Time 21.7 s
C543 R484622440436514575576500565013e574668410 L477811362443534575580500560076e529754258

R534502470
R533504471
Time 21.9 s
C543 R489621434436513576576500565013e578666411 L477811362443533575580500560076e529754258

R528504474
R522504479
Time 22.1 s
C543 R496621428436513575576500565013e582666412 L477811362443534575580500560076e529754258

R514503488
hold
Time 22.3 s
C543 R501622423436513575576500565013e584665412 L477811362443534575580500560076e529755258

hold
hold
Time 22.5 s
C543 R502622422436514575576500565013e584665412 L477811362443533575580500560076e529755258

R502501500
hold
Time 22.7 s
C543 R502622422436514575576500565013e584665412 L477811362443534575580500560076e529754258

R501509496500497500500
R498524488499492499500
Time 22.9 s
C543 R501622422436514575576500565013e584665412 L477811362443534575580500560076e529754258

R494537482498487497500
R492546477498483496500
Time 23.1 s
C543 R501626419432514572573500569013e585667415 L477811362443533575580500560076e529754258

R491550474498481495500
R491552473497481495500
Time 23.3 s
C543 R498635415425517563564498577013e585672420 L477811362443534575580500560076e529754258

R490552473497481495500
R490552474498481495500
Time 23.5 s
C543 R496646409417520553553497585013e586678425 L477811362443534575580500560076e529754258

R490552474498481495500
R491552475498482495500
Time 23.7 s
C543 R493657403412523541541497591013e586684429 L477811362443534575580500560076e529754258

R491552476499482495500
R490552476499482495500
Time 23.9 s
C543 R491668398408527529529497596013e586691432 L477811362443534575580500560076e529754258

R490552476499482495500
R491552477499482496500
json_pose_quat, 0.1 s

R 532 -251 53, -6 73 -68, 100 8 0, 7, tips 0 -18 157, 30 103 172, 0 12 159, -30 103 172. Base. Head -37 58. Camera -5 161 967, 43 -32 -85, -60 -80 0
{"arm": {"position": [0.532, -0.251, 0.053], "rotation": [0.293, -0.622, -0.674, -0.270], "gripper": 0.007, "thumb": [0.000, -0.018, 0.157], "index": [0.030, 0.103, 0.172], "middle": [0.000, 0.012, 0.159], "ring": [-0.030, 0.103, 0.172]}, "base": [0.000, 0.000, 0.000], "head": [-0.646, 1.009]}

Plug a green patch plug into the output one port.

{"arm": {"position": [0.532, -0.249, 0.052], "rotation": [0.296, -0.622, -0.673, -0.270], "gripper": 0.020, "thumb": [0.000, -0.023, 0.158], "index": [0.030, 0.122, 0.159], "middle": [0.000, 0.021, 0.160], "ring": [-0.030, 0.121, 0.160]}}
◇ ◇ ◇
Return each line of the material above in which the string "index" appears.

{"arm": {"position": [0.532, -0.251, 0.053], "rotation": [0.293, -0.622, -0.674, -0.270], "gripper": 0.007, "thumb": [0.000, -0.018, 0.157], "index": [0.030, 0.103, 0.172], "middle": [0.000, 0.012, 0.159], "ring": [-0.030, 0.103, 0.172]}, "base": [0.000, 0.000, 0.000], "head": [-0.646, 1.009]}
{"arm": {"position": [0.532, -0.249, 0.052], "rotation": [0.296, -0.622, -0.673, -0.270], "gripper": 0.020, "thumb": [0.000, -0.023, 0.158], "index": [0.030, 0.122, 0.159], "middle": [0.000, 0.021, 0.160], "ring": [-0.030, 0.121, 0.160]}}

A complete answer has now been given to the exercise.